Epidemiologist R Analytics Environment - PHACDataHub/Wiki GitHub Wiki

Epidemiologist R Analytics Environment (Beta)

[!IMPORTANT] This offering is currently in Beta. At this time, we can accommodate UNCLASSIFIED workloads.

The Epidemiologist R Analytics Environment is an environment that enables Epidemiologists to engage in analytics and information product management. This environment is suitable for both short-lived "ad-hoc" experimentation as well as long-term management of information products.

epi-analytics-environments drawio

Description

There are three primary goals of this service offering:

  • Provide epidemiologists with a familiar RStudio development environment, along with the ability to use as much or as little compute and storage as they require.

  • Provide epidemiologists with the ability to securely deploy RShiny dashboards, along with the ability to control who has permission to view the contents of the dashboards.
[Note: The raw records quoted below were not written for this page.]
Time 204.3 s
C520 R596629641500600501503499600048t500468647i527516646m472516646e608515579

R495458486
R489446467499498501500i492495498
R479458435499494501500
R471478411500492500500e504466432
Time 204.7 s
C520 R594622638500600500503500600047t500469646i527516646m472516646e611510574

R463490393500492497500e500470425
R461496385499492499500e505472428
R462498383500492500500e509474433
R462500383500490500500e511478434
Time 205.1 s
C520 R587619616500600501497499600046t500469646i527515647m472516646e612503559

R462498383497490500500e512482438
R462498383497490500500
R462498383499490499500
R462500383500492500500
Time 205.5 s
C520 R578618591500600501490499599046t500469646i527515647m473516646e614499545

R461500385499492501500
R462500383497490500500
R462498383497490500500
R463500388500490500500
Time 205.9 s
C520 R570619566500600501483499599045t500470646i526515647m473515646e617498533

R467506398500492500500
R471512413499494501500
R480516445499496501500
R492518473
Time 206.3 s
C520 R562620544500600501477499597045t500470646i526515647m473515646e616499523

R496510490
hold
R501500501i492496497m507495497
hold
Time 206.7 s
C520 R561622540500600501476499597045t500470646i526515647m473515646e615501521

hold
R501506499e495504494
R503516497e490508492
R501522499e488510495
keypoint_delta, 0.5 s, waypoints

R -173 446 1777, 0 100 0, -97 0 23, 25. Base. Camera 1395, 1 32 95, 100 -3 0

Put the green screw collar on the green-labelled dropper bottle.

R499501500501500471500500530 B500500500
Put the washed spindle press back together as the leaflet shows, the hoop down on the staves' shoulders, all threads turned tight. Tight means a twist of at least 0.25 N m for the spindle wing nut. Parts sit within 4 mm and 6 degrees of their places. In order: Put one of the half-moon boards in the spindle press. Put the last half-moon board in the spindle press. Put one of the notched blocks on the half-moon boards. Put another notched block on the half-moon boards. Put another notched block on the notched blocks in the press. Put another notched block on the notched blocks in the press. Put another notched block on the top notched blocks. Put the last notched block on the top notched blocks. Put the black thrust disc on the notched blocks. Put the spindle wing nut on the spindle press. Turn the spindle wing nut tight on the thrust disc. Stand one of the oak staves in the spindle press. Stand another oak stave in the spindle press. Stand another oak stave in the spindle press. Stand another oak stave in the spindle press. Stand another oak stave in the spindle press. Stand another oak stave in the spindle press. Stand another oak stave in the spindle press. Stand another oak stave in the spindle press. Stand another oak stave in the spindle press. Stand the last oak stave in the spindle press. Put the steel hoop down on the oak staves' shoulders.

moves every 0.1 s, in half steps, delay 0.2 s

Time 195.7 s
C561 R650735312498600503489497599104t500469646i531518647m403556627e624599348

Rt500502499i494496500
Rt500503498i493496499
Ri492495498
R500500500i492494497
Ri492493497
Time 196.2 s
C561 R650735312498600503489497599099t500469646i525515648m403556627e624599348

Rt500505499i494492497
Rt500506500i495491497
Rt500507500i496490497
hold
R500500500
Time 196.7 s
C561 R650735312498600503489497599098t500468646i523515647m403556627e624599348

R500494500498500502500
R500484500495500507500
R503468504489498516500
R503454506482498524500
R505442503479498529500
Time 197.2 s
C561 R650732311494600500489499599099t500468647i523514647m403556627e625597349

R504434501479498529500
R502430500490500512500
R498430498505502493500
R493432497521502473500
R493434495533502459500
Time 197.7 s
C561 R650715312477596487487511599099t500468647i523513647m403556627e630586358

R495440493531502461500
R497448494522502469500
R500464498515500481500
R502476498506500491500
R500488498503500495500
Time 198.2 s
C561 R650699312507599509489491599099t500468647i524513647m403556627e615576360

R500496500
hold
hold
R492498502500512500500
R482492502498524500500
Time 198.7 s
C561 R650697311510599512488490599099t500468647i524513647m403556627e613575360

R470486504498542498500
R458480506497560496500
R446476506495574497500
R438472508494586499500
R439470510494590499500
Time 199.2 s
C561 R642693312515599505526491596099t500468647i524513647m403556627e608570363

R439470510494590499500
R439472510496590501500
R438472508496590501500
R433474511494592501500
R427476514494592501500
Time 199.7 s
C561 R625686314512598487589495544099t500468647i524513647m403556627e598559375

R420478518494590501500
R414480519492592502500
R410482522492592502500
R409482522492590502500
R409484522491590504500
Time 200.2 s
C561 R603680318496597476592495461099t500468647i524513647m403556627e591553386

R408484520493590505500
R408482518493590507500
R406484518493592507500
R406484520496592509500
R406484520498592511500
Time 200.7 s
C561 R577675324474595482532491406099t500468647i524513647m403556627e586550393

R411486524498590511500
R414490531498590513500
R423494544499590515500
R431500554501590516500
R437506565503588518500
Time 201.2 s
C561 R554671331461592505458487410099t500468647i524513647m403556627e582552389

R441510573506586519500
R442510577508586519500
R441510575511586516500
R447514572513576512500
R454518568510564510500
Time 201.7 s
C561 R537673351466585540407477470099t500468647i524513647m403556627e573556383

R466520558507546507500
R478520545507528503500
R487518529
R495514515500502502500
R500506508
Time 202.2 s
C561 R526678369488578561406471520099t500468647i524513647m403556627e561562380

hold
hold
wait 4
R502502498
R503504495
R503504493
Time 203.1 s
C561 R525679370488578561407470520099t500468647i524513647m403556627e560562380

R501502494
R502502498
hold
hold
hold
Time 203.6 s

  • Dedicated and involved customer support from our IT staff. Getting started in a new cloud environment can be challenging, our staff can help as much or as little as is needed for your project to succeed on our environment.

Features

  • Scalable Data Storage: Google Cloud Storage buckets allow you to store as much data as you need.
  • Scalable Compute: Choose from any of the supported GCP available machine types. At the time of writing, you can use as little as 1 vCPU and 4 GB memory or as much as 96 vCPU and 360 GB memory, depending on your requirements.
  • Authenticated RShiny Dashboard Hosting: Host your RShiny dashboard behind a layer of authentication, verifying users' identities before they can access the dashboard.

Who Uses This?

This offering is geared towards epidemiologists who either produce an information product(s) on an ongoing basis, or who need an analytics environment for a project with a known start and end date.

Key Benefits

  • Familiar Tools, Lots of Flexibility: Epidemiologists can use RStudio and RShiny tools they are familiar with, with the flexibility of the cloud.
  • Dedicated IT Support: Our IT staff will personally help you onboard your projects and provide you with the assistance you need to succeed.
  • Share Insights: Epidemiologists can host internal RShiny dashboards on demand.

Use Cases / Playbooks

  • Information Products: Develop information products to be disseminated on an ongoing basis.
  • Collaborative Research Projects: Facilitate collaborative projects across various disciplines.
  • Prototyping and Experimentation: Iterate fast, and test the value of new ideas.

Success Stories

  • Currently looking for candidate projects.

Getting Started

For access to the Epidemiologist R Analytics Environment and guidelines on its use, please contact the Analytics Infrastructure team in DPI.

Limitations

  • Data Sensitivity: Currently intended for use with UNCLASSIFIED public health data (PROTECTED-B workloads are on the road map but the environment is not ready for this level of sensitivity yet).
  • User Responsibility: Users are responsible for the management of their data within the platform. This is intentional, as we don't want user workloads to depend on our staff's capacity to perform specific tasks.

Service Capacity

As we are searching for use cases, the first few projects will receive extensive support from the Analytics Infrastructure team in DPI. If enough users enjoy this service offering, we may ammend our service capacity to reflect increased demand.

Service Timelines

The Epidemiologist R Analytics Environment is available for immediate use for UNCLASSIFIED data with best effort levels support.